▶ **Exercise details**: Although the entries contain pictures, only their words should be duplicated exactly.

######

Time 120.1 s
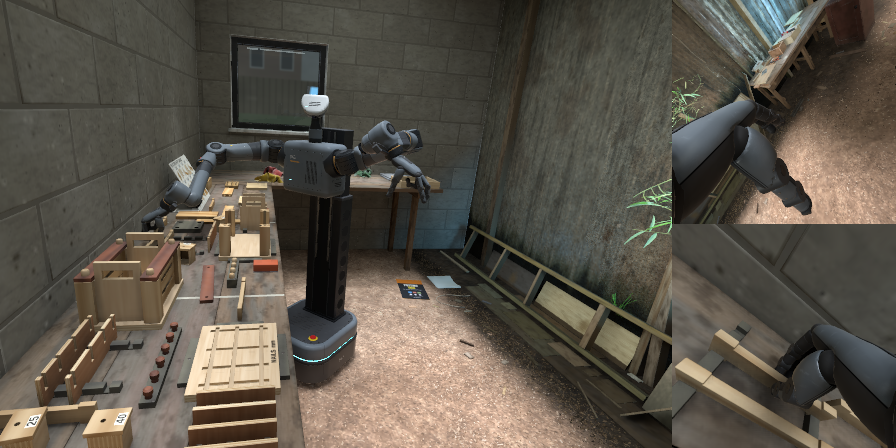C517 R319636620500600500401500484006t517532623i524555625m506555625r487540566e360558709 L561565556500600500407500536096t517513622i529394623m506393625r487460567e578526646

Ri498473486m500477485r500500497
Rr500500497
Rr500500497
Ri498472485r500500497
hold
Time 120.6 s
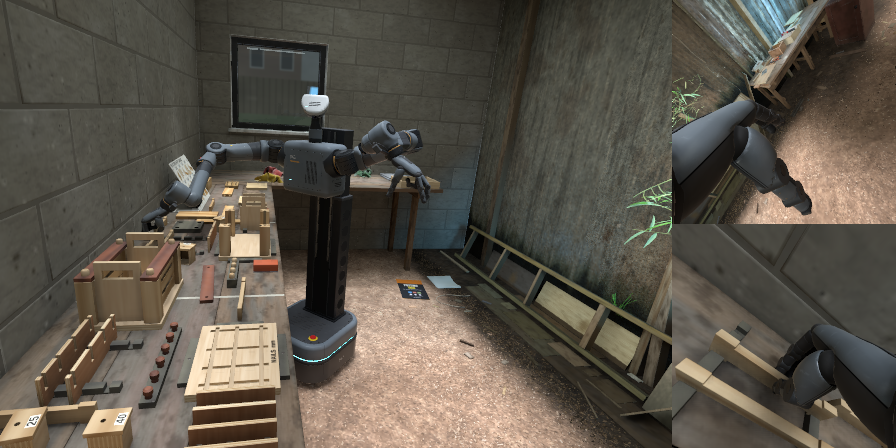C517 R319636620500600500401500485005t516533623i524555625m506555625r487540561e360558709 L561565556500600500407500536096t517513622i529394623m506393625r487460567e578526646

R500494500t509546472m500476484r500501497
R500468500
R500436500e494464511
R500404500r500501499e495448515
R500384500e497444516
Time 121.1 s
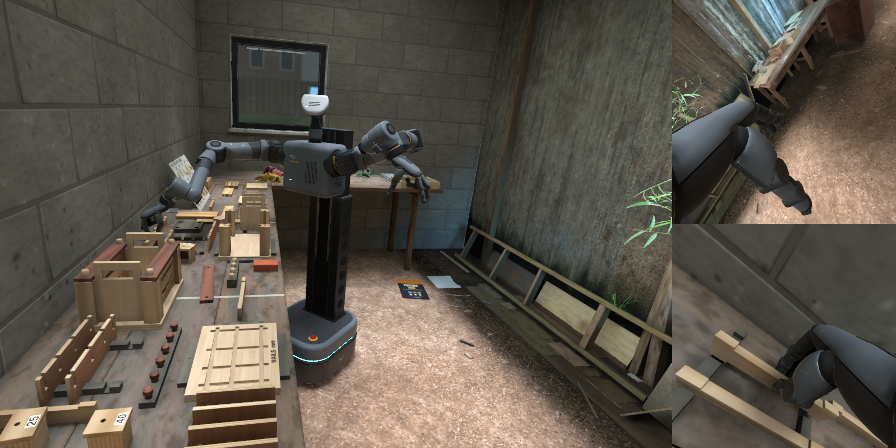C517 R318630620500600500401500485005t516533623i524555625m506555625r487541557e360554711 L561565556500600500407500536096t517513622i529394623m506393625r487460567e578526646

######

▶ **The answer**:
Time 120.1 s
C517 R319636620500600500401500484006t517532623i524555625m506555625r487540566e360558709 L561565556500600500407500536096t517513622i529394623m506393625r487460567e578526646

Ri498473486m500477485r500500497
Rr500500497
Rr500500497
Ri498472485r500500497
hold
Time 120.6 s
C517 R319636620500600500401500485005t516533623i524555625m506555625r487540561e360558709 L561565556500600500407500536096t517513622i529394623m506393625r487460567e578526646

R500494500t509546472m500476484r500501497
R500468500
R500436500e494464511
R500404500r500501499e495448515
R500384500e497444516
Time 121.1 s
C517 R318630620500600500401500485005t516533623i524555625m506555625r487541557e360554711 L561565556500600500407500536096t517513622i529394623m506393625r487460567e578526646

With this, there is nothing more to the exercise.